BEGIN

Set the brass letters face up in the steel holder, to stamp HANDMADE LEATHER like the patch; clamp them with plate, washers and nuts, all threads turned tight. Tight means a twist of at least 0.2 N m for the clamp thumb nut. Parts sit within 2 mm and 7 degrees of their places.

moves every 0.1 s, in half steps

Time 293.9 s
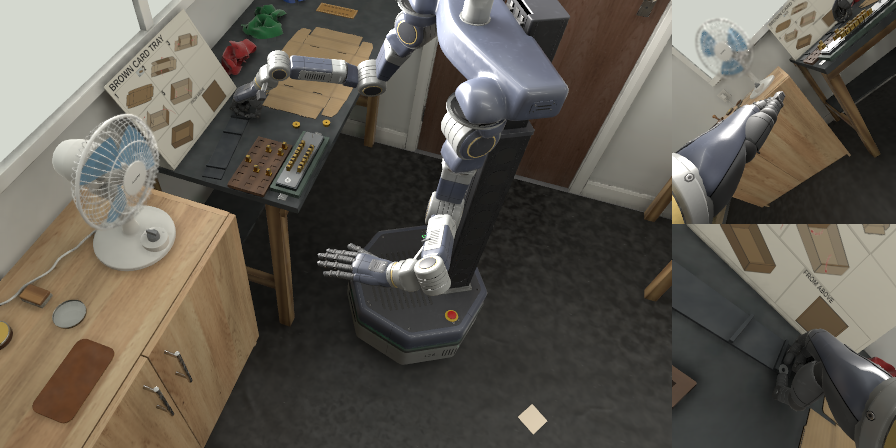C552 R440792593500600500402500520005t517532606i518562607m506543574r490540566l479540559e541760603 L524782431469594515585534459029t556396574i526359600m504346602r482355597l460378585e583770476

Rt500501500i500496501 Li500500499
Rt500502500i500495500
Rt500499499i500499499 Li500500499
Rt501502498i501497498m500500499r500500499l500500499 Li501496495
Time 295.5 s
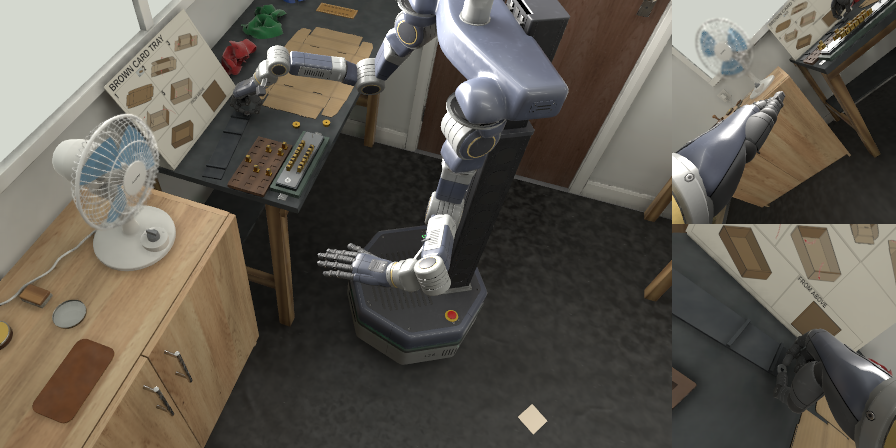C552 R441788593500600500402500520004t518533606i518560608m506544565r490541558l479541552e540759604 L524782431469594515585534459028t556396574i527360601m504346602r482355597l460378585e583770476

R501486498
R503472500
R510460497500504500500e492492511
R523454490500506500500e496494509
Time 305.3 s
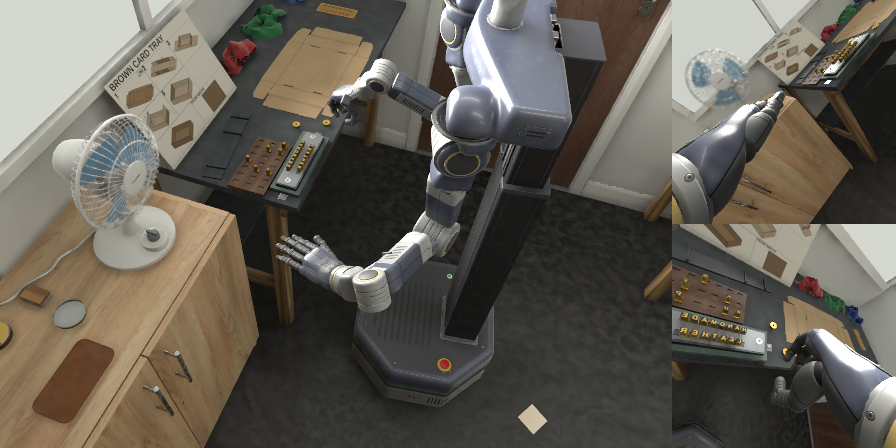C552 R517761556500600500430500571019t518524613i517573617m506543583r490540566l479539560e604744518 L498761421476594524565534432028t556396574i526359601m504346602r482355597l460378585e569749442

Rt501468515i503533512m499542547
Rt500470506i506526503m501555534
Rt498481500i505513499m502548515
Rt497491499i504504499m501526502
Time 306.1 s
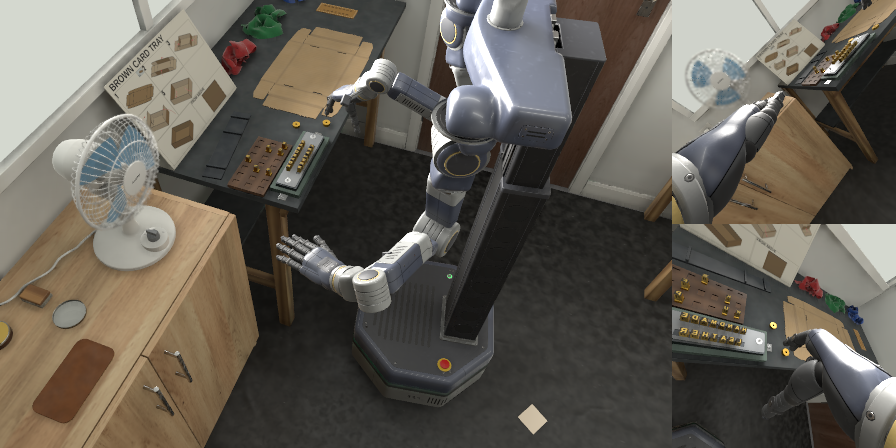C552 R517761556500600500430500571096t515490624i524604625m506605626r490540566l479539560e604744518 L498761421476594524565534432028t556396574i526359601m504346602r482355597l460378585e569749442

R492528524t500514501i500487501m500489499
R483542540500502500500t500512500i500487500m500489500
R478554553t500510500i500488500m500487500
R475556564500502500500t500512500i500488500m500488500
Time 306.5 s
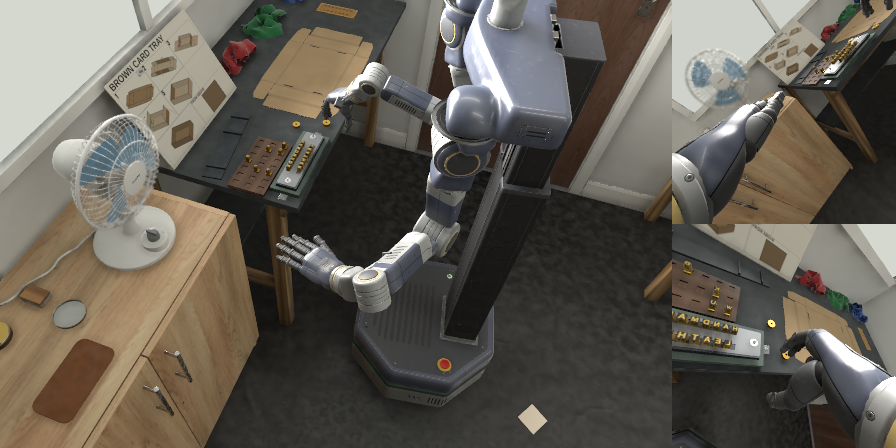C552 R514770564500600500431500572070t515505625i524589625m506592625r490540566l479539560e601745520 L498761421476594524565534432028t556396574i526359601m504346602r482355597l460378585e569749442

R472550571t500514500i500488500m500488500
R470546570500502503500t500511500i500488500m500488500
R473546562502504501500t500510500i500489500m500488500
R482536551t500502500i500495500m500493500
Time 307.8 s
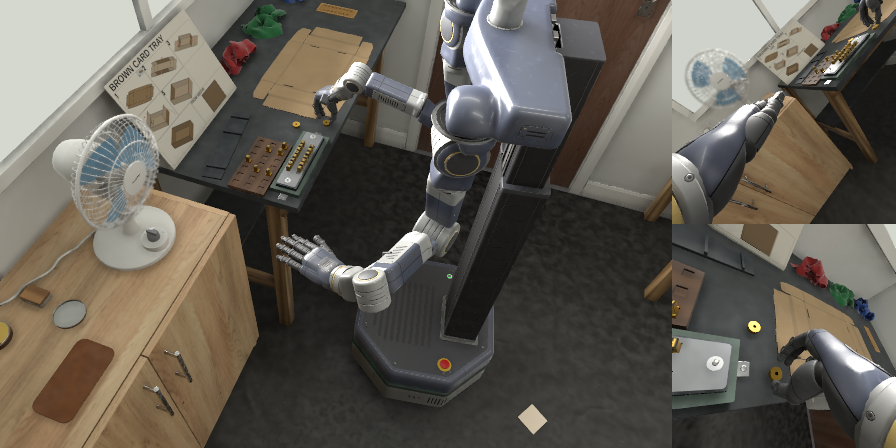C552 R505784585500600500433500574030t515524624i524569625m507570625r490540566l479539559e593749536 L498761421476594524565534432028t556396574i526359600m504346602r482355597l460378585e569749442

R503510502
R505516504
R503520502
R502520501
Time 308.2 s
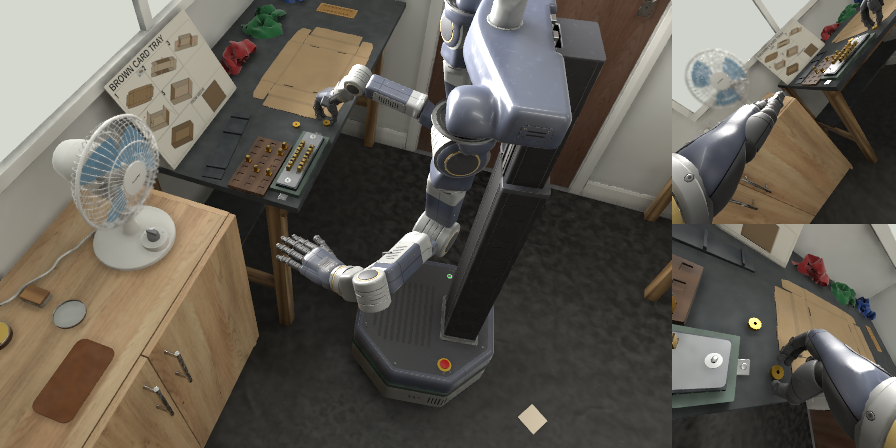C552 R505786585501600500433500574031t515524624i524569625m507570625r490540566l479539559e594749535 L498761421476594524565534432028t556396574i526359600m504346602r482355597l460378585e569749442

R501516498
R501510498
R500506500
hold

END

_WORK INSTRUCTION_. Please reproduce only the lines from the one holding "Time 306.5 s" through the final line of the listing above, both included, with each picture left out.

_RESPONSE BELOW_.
Time 306.5 s
C552 R514770564500600500431500572070t515505625i524589625m506592625r490540566l479539560e601745520 L498761421476594524565534432028t556396574i526359601m504346602r482355597l460378585e569749442

R472550571t500514500i500488500m500488500
R470546570500502503500t500511500i500488500m500488500
R473546562502504501500t500510500i500489500m500488500
R482536551t500502500i500495500m500493500
Time 307.8 s
C552 R505784585500600500433500574030t515524624i524569625m507570625r490540566l479539559e593749536 L498761421476594524565534432028t556396574i526359600m504346602r482355597l460378585e569749442

R503510502
R505516504
R503520502
R502520501
Time 308.2 s
C552 R505786585501600500433500574031t515524624i524569625m507570625r490540566l479539559e594749535 L498761421476594524565534432028t556396574i526359600m504346602r482355597l460378585e569749442

R501516498
R501510498
R500506500
hold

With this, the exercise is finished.